No Porto, à margem do seminário internacional Migrações e Cidadania: Políticas e Práticas organizado pela Rede Europeia Anti-Pobreza (EAPN, na sigla em inglês), Joaquina Madeira comentou os dados hoje tornados públicos sobre o acompanhamento do Instituto de Apoio à Criança (IAC).

Segundo o relatório de atividades da instituição, no âmbito dos três níveis de intervenção do IAC, em 2024 foram acompanhadas diretamente 953 crianças e jovens, mais 305 beneficiários do que no ano passado.

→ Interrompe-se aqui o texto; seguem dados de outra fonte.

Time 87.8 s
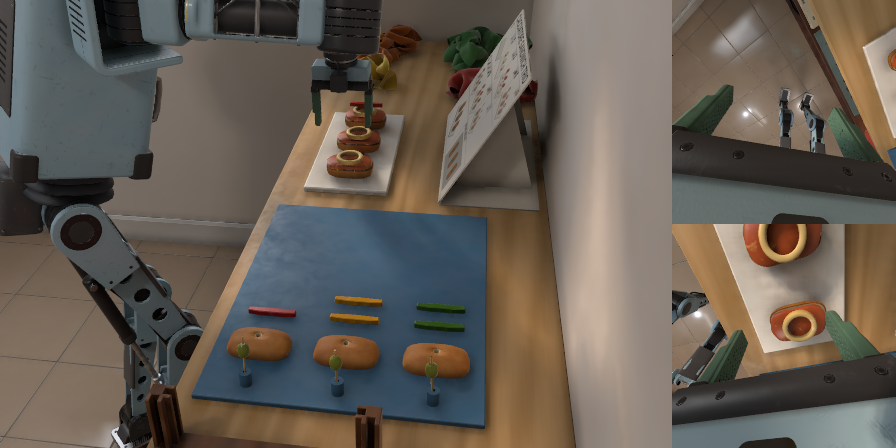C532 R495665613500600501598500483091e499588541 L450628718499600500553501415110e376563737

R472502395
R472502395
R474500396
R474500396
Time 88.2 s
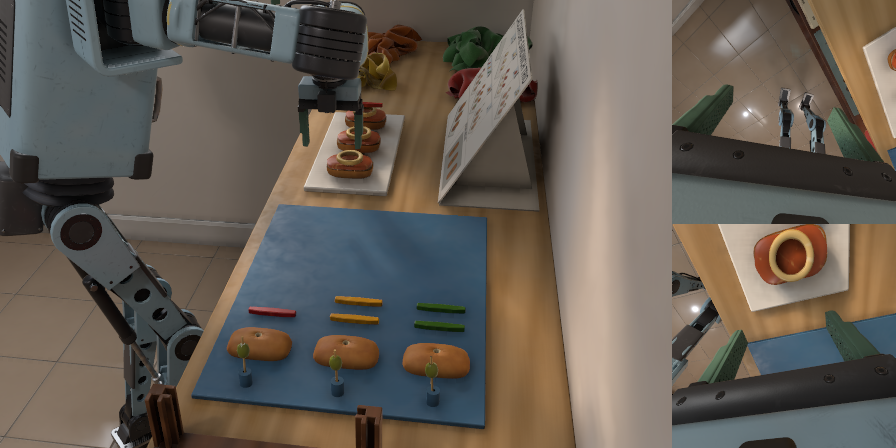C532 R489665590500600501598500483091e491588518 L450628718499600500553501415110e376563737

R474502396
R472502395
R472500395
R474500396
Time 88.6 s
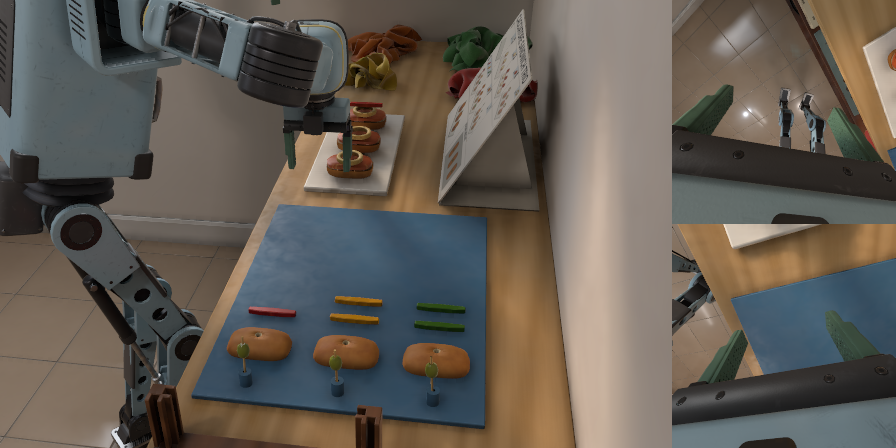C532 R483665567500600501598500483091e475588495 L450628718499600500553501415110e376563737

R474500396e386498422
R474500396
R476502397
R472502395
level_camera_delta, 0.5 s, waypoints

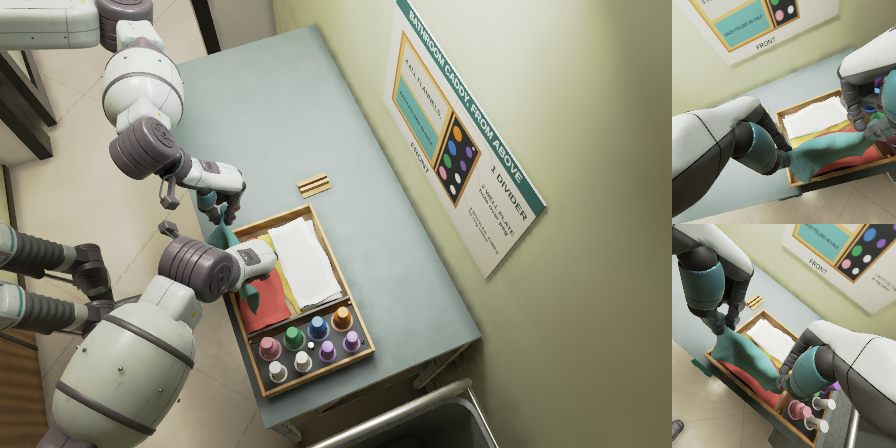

O IAC acompanhou 45 crianças e jovens em contexto de rua em 2024 e, desses casos, 34 tinham fugido de casa ou de uma instituição, sendo que destes, 13 já haviam sido sinalizados, enquanto os restantes 21 são novas sinalizações reportadas por outros organismos. Destes 21 jovens, o IAC conseguiu encontrar 19.

Há ainda registo de 11 situações que dizem respeito a casos de mendicidade, irmãos de jovens que fugiram ou crianças a viver com os pais em rulotes, na rua.

Para Joaquina Madeira “as causas estão a montante”, ficando à vista “consequências que mostram que algo está a faltar ao nível das políticas públicas na habitação, em primeiro lugar, mas também em outros domínios”.

“Estamos sempre a correr atrás do prejuízo. Não antecipamos o problema. O problema da habitação é esse. Nunca tivemos uma política pública de habitação. É a política que estava menos desenvolvida e chegamos aos sintomas. Há que agir de forma urgente num problema que é estrutural”, defendeu.

Joaquina Madeira alertou que em causa estão “crianças que vão ficar marcadas para a vida” porque, lamentou, “a vivência de uma situação destas de exclusão, a falta de condições de frequentar uma escola com sucesso, por exemplo, tem implicações imensas”.

“Estas crianças têm direito a condições para terem uma vida segura, protegida e cuidada”, concluiu.